Maman arrive en Tunisie
Ce week-end, j’ai travaillé sur mon texte concernant la maison familiale qui est l’objet d’un conflit entre moi et mes cousines. Cette histoire est une obsession. J’y pense plus ou moins tout le temps. Ai-je raison ? ai-je tort dans cette affaire ? Fallait-il vraiment entrer dans ce projet de vente de mes cousines et le contrarier ?
Toute ma famille maternelle est maintenant montée contre moi. Je suis pour tous ces gens la « méchante ». D’une certaine façon, ça m’est égal de ne pas être aimée par ces gens que je n’aime pas. Car, il faut bien dire les choses comme elles sont : je ne les aime pas. Et qu’est-ce qui pourrait me faire penser que ces gens m’aiment ou aiment quelqu’un de ma famille proche ? Ils se sont foutus de nous depuis toujours tout en parlant de liens de famille. De quels liens de famille parlent-ils ? Quelle famille avons-nous ?
Je vous parlais la semaine dernière, dans mon blog, du fait que maman a été éliminée de la famille à l’âge de 25 ou 26 ans. Ils n’ont peut-être pas voulu l’éliminer définitivement mais le fait est qu’ils ont réussi à l’éloigner. Maman s’est mariée avec papa sans trop savoir pourquoi. Les choses se sont passées en dehors d’elle. Papa vivait alors en Tunisie, dans un bled très, très isolé. Maman a eu sa cérémonie de mariage avec robe blanche, bouquets de fleurs et pas de cadeaux puisqu’ils allaient, elle et son nouveau mari, loin, très loin, en Tunisie. Maman, pour suivre son nouveau mari, allait abandonner son travail. Elle était Professeur de la Ville de Paris et, en dépit de ce que lui disait son père qui la dénigrait tout le temps, c’était un excellent poste. Très bien payé. Papa, en Tunisie, était officiellement ingénieur agricole.

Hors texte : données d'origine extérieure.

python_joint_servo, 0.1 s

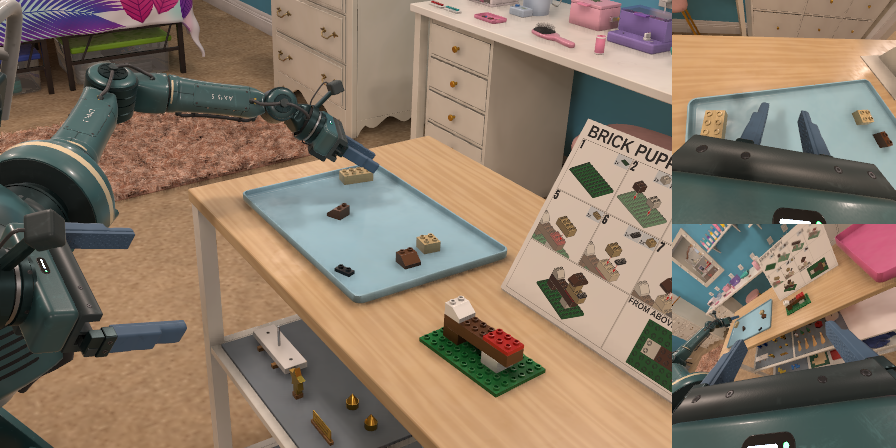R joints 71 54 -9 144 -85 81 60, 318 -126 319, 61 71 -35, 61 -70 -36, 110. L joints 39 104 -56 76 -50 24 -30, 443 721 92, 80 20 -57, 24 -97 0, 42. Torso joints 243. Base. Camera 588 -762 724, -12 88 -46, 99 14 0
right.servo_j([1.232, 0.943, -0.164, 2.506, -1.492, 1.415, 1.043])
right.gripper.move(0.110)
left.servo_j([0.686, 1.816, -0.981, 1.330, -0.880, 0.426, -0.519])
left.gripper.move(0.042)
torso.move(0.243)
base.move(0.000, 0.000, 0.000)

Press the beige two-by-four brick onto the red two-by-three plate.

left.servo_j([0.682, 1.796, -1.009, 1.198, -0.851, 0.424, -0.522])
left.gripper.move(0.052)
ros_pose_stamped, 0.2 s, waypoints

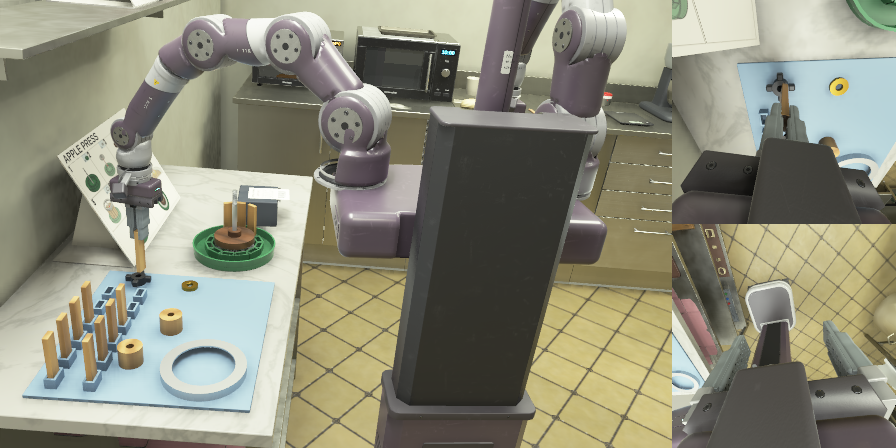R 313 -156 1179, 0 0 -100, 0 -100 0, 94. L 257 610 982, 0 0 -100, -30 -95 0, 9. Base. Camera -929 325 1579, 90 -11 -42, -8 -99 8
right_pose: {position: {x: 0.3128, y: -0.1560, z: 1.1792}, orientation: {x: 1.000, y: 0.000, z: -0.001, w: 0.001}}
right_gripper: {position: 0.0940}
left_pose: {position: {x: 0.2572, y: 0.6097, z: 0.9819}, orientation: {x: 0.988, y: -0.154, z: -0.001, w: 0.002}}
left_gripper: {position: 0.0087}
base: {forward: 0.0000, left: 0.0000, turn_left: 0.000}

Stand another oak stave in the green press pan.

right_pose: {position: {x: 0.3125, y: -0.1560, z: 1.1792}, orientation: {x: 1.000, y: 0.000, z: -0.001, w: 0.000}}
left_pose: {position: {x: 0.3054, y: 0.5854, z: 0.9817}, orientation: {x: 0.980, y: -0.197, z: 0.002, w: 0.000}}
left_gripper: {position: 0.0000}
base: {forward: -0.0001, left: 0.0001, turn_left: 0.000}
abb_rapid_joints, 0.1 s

Après la cérémonie de mariage, mes parents ont pris le train. Ils ont dormi dans un hôtel minable à Marseille. Ils ont ensuite embarqué pour la Tunisie. Ils sont arrivés en Tunisie et sont partis immédiatement sur la ferme où travaillait mon père. Loin de toute vie. Mon père était en réalité ouvrier agricole et ne gagnait presque rien. Maman qui avait surtout vécu à Paris se retrouvait d’un coup seule dans une maison éloignée du premier village de peut-être 50 km. Elle était seule et papa travaillait sur la ferme et revenait le soir. Elle s’occupait de tâches ménagères. Elle dessinait. Elle rêvait au bébé qui allait naître (ma sœur aînée). Cette vie aurait peut-être duré des années si les évènements de Tunisie n’avaient pas abouti à rapatrier mes parents en France, c'est-à-dire, en ce qui les concerne, à Bordeaux où vivaient mes grands-parents paternels.
L’éloignement de ma mère n’a donc pas été très long ni définitif.
Pourquoi avait-on voulu l’éloigner ? Parce qu’elle risquait d’être communiste ? Le fait qu’elle ait voyagé dans des pays comme Israël ou la Bulgarie la rendait très suspecte. Le fait qu’elle ait accepté un rendez-vous avec un jeune homme communiste aggravait son cas. Un de mes oncles, il y a quatre ou cinq ans, en plein repas familial, a rappelé le passé communiste de maman. Maman avait très honte. C’est dire que cette suspicion d’être communiste a été importante aux yeux de la famille et a pu justifier qu’on envoie maman au loin.
Drôle d’époque. Drôle de famille.
Maman m’a parlé une fois d’un cousin qu’elle avait. Un cousin de la partie charentaise de la famille. C’était le fils de l’oncle de mon grand-père, l’oncle qu’on appelait tonton Paul. Tonton Paul était l’homme le plus puissant du village. D’ailleurs, il était maire. Il avait épousé une femme très belle et avait eu deux enfants nés au début du siècle (la deuxième était née en 1918 et avait reçu le surnom de « le renfort »). J’ai connu cette dame (la fille de tonton Paul). Elle était extrêmement belle et distinguée. Son frère, nous ne l’avons jamais connu. Maman non plus ne l’a pas connu. C’était un très beau jeune homme paraît-il. Mais son comportement ne convenait pas à sa famille. On l’a envoyé en Afrique à l’âge de 25 ans et personne ne l’a jamais revu.